Com discursos que inferiorizam as mulheres e as colocam numa condição antiprofissional ou como uma dondoca que quer ganhar dinheiro sem fazer o mínimo esforço ou desenvolver um trabalho. No entanto sabemos que ao compreendermos os processos de lutas das mulheres e do movimento feminista a saída para o mercado de trabalho e para a vida pública é uma realidade.

Por fim a imagem a seguir trata de forma bastante tendenciosa a questão do aborto. Mais que tendenciosa, podemos perceber o quanto a postagem é irresponsável e criminaliza as mulheres, sem considerar as diferentes circunstâncias em que o aborto acontece. A defesa da vida, que é o principal argumento da nova direita, se resume a poder decidir sobre a vida das mulheres, não havendo reflexão ainda sobre a irresponsabilidade paterna, o abandono e a vulnerabilidade de crianças que vivem em situação de rua, por exemplo. Conforme já apontado por Casimiro (2020), a estratégia é pautar os diferentes temas de forma mais rasa possível, construindo consensos entre os pares sem considerar os diferentes aspectos sociais.

CONSIDERAÇÕES QUE NÃO SE PRETENDEM FINAIS
Para compreender melhor um fenômeno é necessário analisá-lo em seus diferentes aspectos, com a as ações do que chamamos de nova direita não foi diferente. Marcado por utilizar estratégias de caráter duvidoso, cujas ações que se desencadeiam das mesmas atentam contra a dignidade humana, esse movimento tem conseguido mobilizar o que há de pior nas pessoas. Baseando-se em narrativas moralistas e sob o argumento de defesa da família e de princípios cristãos a nova direita, que muitas vezes é confundida com a extrema direita.

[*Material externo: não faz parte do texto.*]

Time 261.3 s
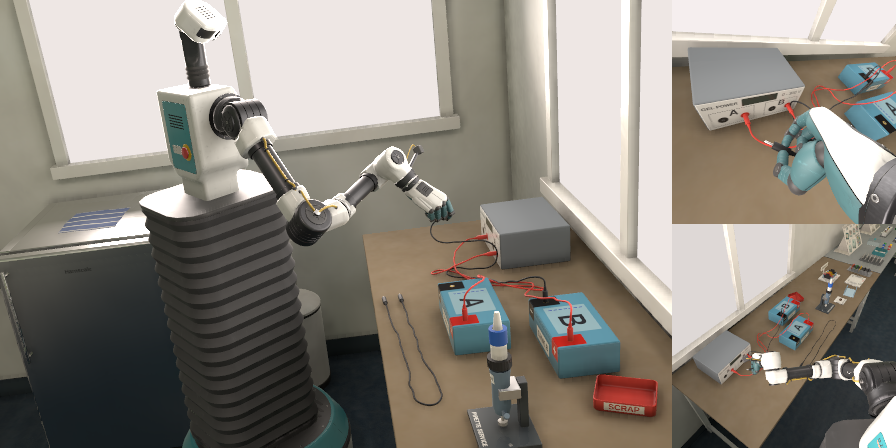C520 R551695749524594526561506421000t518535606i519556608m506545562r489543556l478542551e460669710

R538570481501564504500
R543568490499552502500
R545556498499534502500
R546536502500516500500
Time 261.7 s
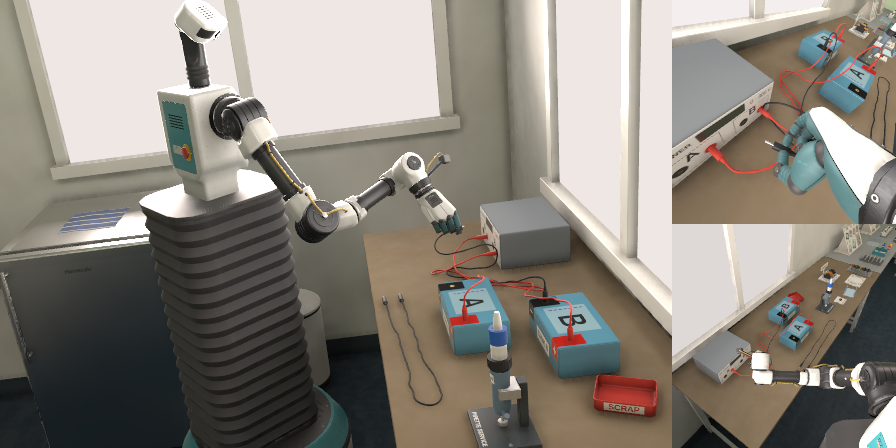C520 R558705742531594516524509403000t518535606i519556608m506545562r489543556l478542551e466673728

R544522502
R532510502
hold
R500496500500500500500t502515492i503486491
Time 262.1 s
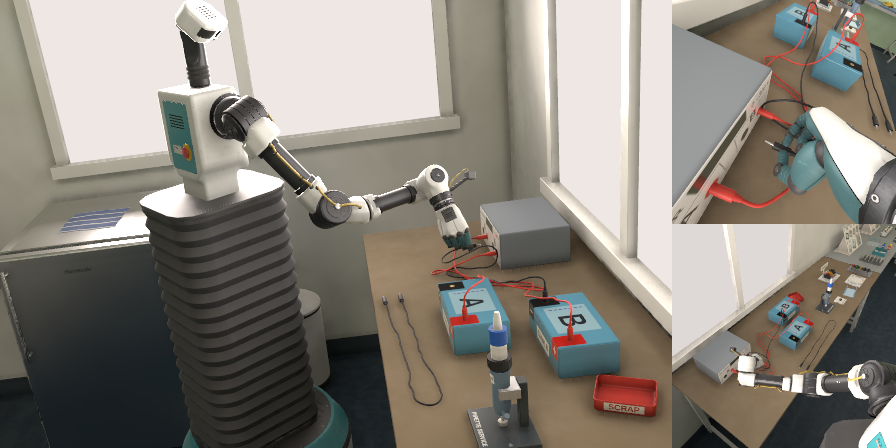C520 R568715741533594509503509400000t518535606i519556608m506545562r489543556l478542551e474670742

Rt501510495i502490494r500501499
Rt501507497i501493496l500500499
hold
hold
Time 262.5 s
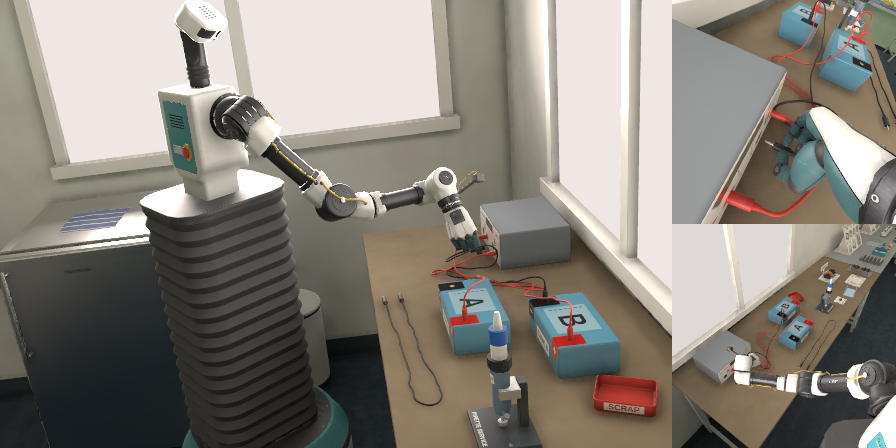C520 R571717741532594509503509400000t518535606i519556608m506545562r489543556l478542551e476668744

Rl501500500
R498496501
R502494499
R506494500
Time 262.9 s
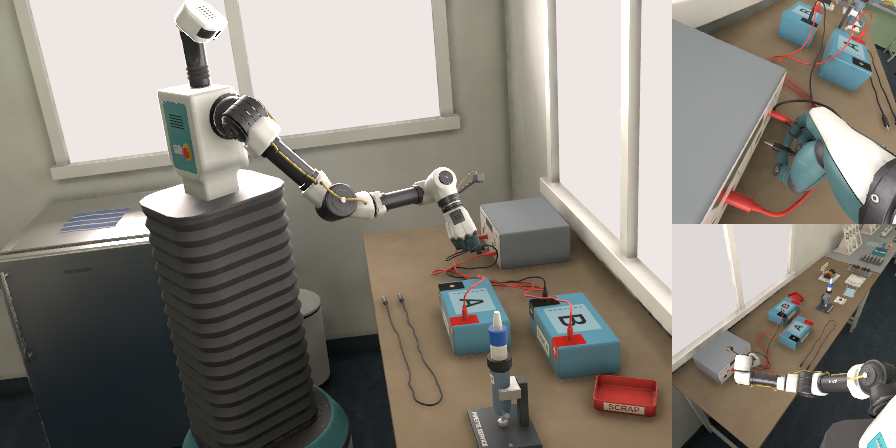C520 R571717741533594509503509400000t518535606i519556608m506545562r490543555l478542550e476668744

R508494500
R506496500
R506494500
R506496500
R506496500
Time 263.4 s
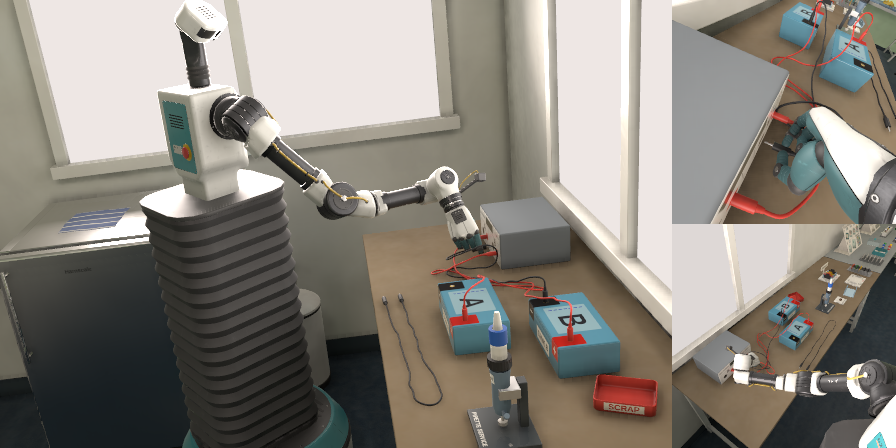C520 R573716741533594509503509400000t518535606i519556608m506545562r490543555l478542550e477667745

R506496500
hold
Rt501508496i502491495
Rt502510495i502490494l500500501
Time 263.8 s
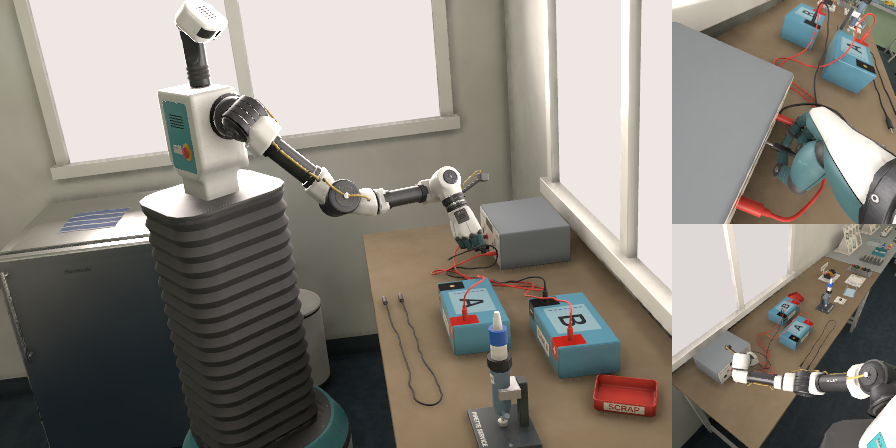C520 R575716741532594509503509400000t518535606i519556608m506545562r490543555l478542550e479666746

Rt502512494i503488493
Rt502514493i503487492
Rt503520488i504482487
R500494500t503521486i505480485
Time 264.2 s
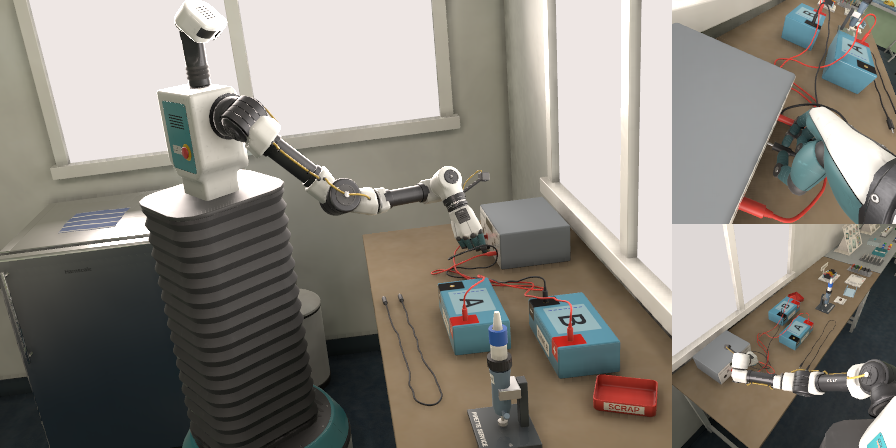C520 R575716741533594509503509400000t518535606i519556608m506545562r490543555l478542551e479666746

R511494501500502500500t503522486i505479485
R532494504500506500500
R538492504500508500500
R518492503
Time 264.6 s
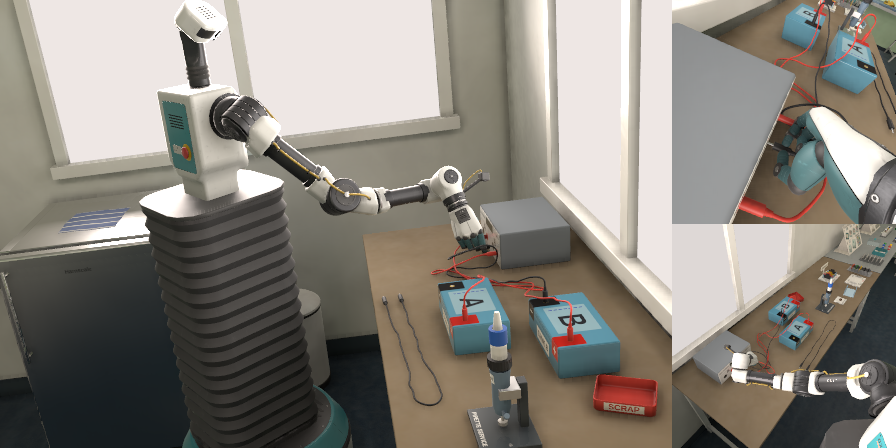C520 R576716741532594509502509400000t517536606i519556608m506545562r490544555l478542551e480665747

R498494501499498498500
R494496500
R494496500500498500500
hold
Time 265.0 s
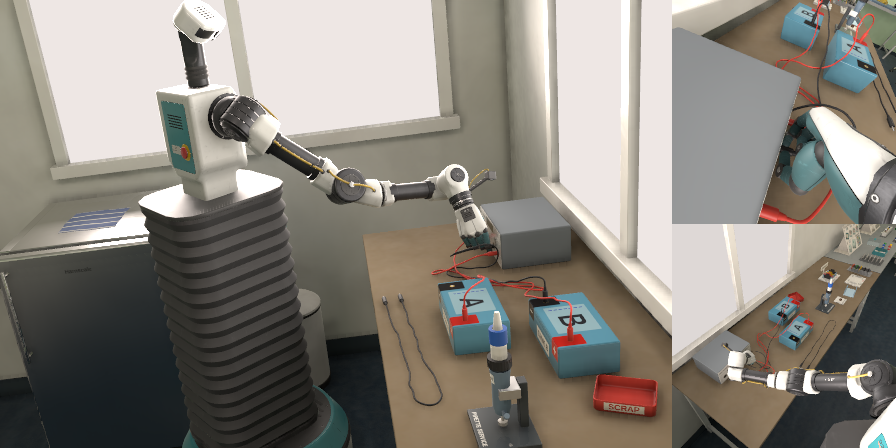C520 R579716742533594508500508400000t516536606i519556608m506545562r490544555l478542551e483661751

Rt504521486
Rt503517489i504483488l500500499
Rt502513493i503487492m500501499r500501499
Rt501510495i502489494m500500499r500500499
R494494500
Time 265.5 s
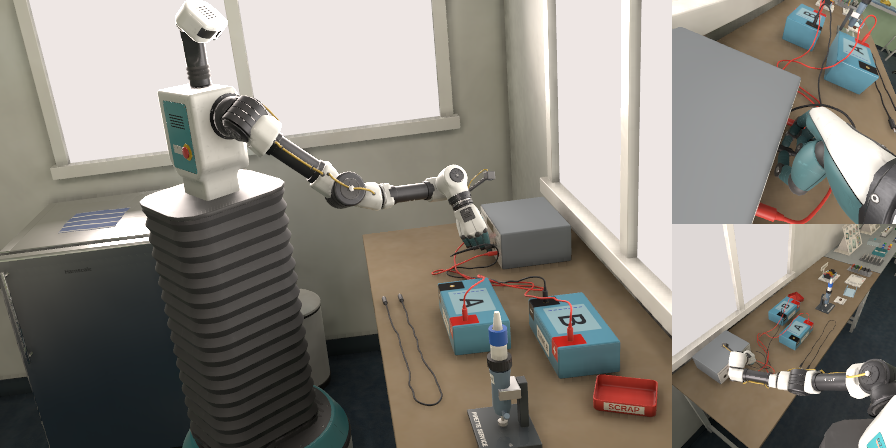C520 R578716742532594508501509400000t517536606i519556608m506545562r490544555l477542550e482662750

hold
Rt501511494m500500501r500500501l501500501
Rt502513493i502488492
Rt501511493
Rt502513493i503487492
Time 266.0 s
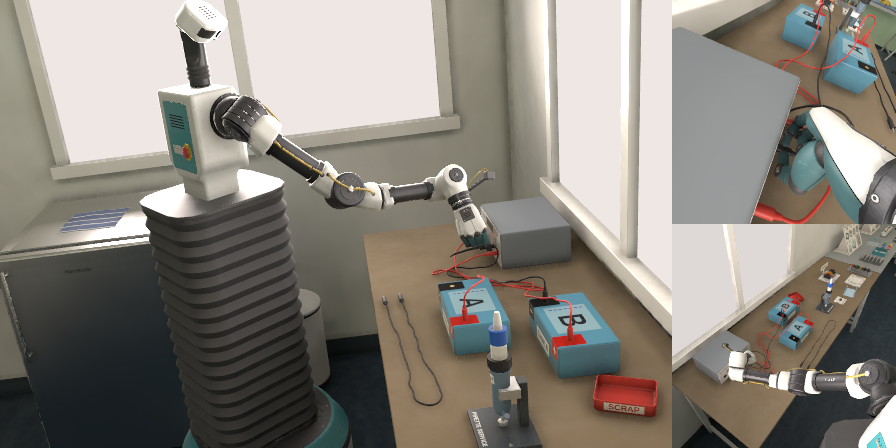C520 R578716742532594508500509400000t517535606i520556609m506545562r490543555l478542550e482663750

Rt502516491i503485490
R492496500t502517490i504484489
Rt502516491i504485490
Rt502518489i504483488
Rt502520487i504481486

No caso brasileiro a nova direita, que não é tão nova assim, tem se articulado com diferentes setores da sociedade como forma de se reestruturar e assim fortalecer a burguesia nacional. Com um projeto político e de sociedade pautado na aniquilação das diferenças, fomentados por discursos de ódio e negação das existências e vivências outras. Como já disse um compositor: “é preciso estar atento e forte”, e assim estudarmos e combatermos cada vez mais toda forma de desinformação disseminada pelos diferentes grupos que compõem essa nova direita.
Esse estudo, de caráter inicial, mostra a necessidade de outras iniciativas que possam fortalecer a construção de alternativas políticas para disputarmos as narrativas que estão colocadas e que muitas pessoas têm tomado como verdades absolutas.
REFERÊNCIAS
ALMEIDA, Fábio. A Serpente da rede: extrema direita, neofascismo e internet na Argentina. Vestígios do passado. IX Encontro Estadual de História – Associação Nacional de História – ANPUH-RS. 2008.
CASIMIRO, Flávio Henrique Calheiros. A nova direita: aparelhos de ação política e ideológica no Brasil contemporâneo. 1. Ed. São Paulo: Expressão Popular, 2018
Casimiro, Flavio Henrique Calheiros C339t A tragédia e a farsa : a ascensão das direitas no Brasil contemporâneo. / Flavio Henrique Calheiros Casimiro. – 1.ed.— São Paulo : Expressão Popular, Fundação Rosa Luxemburgo, 2020
GOHN, Maria da Gloria. 500 anos de lutas sociais no Brasil: movimentos sociais, ONGs e terceiro setor. Revista Mediações, 5 (2000), 11-40.
GOHN, M. da G. Movimentos sociais na contemporaneidade. Revista Brasileira de Educação. v. 16, n. 47, maio-ago, 2011.